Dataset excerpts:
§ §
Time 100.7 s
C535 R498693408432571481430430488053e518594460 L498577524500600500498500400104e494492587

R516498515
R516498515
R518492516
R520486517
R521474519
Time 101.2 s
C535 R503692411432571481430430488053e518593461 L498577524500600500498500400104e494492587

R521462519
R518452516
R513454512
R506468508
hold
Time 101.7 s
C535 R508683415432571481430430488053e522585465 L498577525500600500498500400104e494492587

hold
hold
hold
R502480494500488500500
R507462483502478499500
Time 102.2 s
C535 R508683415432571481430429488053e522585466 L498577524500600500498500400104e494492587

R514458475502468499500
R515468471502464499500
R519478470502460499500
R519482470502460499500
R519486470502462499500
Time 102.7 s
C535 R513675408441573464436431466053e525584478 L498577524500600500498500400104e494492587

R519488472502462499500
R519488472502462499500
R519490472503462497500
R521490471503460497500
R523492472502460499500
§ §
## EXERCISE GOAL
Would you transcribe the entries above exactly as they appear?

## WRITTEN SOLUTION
Time 100.7 s
C535 R498693408432571481430430488053e518594460 L498577524500600500498500400104e494492587

R516498515
R516498515
R518492516
R520486517
R521474519
Time 101.2 s
C535 R503692411432571481430430488053e518593461 L498577524500600500498500400104e494492587

R521462519
R518452516
R513454512
R506468508
hold
Time 101.7 s
C535 R508683415432571481430430488053e522585465 L498577525500600500498500400104e494492587

hold
hold
hold
R502480494500488500500
R507462483502478499500
Time 102.2 s
C535 R508683415432571481430429488053e522585466 L498577524500600500498500400104e494492587

R514458475502468499500
R515468471502464499500
R519478470502460499500
R519482470502460499500
R519486470502462499500
Time 102.7 s
C535 R513675408441573464436431466053e525584478 L498577524500600500498500400104e494492587

R519488472502462499500
R519488472502462499500
R519490472503462497500
R521490471503460497500
R523492472502460499500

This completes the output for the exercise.